CROWDFUNDERS have raised more than £36,000 in just weeks for meningitis tot Kia Gott who has had all four limbs amputated.

A new Justgiving appeal was posted this week at justgiving.com/crowdfunding/cheryl-dibbin with a new target of £10,000 to help Kia’s family from Wyke make plans for a brighter future for her.

Kia’s parents Paul and Vikki have been told she will be in the High Dependency Unit for at least another three months before she can be transferred onto a children’s ward - if well enough.

Doctors struggled earlier this week to stop bleeding from Kia’s stumps but the 11-month-old has rallied round yet again, said Mr Gott’s aunt Donna Gott.
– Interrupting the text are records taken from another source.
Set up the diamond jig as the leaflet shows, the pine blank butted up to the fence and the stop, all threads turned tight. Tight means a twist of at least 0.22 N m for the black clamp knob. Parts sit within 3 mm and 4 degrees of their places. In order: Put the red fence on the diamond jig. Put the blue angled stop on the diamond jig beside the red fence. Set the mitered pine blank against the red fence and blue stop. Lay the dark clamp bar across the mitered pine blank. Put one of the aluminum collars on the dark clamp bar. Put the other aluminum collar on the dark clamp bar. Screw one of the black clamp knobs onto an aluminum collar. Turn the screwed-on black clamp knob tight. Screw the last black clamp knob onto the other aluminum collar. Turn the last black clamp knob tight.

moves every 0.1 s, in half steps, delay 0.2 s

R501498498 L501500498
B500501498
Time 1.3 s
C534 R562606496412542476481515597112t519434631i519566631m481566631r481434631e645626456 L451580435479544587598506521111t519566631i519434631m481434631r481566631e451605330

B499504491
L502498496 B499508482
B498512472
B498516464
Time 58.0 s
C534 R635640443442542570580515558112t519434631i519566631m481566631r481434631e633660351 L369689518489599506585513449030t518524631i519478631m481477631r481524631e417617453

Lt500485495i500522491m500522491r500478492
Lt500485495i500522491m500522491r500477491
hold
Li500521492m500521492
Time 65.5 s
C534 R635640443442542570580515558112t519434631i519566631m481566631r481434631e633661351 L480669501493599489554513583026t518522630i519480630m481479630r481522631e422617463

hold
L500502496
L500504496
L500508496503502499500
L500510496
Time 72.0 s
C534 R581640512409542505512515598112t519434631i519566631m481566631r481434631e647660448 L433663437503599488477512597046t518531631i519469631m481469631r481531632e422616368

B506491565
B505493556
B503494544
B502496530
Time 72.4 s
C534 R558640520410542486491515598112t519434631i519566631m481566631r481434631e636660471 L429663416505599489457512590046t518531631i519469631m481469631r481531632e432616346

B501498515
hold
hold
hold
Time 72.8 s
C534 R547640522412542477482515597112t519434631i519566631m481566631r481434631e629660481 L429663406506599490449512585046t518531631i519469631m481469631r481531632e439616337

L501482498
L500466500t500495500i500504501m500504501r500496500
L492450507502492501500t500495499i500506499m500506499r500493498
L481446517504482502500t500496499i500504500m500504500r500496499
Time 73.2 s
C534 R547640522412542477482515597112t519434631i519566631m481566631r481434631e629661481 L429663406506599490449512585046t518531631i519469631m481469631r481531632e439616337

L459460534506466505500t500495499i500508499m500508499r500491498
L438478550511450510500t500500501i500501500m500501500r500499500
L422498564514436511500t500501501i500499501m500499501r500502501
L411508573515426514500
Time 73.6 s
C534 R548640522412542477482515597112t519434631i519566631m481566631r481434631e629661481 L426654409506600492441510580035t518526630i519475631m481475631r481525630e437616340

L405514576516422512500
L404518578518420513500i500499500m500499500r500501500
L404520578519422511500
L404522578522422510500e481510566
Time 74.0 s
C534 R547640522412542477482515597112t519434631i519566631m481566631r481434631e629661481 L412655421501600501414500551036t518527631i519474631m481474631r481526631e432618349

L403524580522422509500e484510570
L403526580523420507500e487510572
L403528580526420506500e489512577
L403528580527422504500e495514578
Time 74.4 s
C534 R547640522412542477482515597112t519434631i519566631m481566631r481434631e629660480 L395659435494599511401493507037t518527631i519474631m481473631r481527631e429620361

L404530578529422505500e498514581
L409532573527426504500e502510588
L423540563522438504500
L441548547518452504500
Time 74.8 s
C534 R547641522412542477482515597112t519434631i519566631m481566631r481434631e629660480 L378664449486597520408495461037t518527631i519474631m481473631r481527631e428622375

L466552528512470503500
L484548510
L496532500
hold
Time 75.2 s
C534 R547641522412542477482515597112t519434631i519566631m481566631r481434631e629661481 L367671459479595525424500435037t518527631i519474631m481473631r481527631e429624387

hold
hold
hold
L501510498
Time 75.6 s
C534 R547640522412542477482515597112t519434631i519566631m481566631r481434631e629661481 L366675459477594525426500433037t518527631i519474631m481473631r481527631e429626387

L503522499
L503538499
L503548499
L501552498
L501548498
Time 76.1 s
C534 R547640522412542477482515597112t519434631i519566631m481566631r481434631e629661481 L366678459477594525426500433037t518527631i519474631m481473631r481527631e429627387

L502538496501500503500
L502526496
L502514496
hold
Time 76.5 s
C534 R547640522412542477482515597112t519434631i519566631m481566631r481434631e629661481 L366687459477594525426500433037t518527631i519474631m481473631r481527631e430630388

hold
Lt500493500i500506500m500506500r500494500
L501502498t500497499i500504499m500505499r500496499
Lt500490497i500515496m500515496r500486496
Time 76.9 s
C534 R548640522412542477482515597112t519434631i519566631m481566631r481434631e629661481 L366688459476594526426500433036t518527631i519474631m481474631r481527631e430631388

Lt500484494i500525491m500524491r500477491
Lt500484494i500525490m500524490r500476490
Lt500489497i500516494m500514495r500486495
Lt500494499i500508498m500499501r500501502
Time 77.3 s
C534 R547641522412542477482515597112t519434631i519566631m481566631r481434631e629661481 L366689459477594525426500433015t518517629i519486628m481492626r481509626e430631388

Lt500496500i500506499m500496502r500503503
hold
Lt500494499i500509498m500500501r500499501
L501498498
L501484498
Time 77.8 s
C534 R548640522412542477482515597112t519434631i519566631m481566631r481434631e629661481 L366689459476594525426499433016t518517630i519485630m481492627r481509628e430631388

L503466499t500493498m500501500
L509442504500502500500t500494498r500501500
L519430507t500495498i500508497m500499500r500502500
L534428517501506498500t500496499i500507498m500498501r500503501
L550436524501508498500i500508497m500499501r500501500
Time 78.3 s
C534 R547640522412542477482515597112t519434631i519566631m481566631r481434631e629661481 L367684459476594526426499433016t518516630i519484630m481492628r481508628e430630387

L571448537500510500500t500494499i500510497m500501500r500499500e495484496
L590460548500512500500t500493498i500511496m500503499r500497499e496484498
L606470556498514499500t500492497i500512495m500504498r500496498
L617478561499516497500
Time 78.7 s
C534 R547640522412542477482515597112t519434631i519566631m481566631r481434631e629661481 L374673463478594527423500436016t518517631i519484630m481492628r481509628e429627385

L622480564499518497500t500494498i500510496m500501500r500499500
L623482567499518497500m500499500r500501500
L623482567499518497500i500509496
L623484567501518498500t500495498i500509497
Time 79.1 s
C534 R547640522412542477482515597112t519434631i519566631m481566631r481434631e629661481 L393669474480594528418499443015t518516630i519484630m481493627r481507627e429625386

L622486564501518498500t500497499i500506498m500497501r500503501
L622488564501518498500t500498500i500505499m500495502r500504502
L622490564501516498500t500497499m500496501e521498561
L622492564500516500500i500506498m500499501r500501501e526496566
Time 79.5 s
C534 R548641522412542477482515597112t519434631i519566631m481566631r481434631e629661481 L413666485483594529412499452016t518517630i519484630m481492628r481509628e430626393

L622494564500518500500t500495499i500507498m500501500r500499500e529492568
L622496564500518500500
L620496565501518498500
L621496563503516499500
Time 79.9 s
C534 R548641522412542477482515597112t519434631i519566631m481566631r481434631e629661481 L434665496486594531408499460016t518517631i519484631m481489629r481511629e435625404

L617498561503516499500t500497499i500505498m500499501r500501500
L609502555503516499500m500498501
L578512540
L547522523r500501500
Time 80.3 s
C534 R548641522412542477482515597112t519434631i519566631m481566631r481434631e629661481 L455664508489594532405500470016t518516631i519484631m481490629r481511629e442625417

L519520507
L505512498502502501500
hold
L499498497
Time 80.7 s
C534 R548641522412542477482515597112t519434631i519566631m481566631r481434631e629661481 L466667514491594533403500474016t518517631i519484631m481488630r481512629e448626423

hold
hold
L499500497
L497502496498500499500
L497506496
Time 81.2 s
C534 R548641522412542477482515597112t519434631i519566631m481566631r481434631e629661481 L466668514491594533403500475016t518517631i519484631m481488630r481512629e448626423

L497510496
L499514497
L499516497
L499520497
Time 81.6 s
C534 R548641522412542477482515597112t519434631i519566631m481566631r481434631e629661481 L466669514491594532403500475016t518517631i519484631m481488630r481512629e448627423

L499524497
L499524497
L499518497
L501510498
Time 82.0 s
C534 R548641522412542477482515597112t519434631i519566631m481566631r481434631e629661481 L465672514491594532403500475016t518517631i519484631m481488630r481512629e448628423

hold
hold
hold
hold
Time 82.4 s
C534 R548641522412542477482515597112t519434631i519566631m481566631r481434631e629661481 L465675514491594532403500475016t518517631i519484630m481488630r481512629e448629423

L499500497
“She is a little fighter. We get bad news and then she comes round again. Nurses rang Vikki today to say she was wide-eyed and watching them move around her bed. Paul was so excited he rushed over there,” she added.

Kia’s mum is still staying overnight at Leeds General Infirmary, being joined at weekends by her other children Kayden, eight, and Elsie who is four.

Over the next three months surgeons will be carrying out skin grafts and physiotherapists have just started trying to sit Kia up using a bean bag.

Mrs Gott said: “Kia’s family have a long, hard road ahead of them which is why we need to keep up the crowdfunding and get any help we can for them.

“Vikki and Paul have read every message and have been able to take some comfort from some of the messages from people who have been in similar situations.

“Hopefully we will get to the stage where Kia will need prosthetics. They cost about £3,000 each. the NHS ones are cumbersome any anyone they don’t give them to babies until they are about four, I think. We want Kia to have a bright future and the crowdfunding will help us do that.”

Mrs Gott said the family was focusing on Kia’s day to day progress but would eventually have to think about moving house.

“They have a terraced house at the moment but they will need specific adaptations which will probably mean they will have to move home but I know they will want to stay in Wyke because they have so much support there.”

Earlier this month the Telegraph & Argus reported how Sophie, Countess of Wessex, who is Patron of the Meningitis Now charity, had written a letter of support to the family saying she was heartbroken at their plight.

Doctors have warned that baby Kia could lose her sight, her hearing and be 90 per cent brain damaged by meningitis C septicaemia.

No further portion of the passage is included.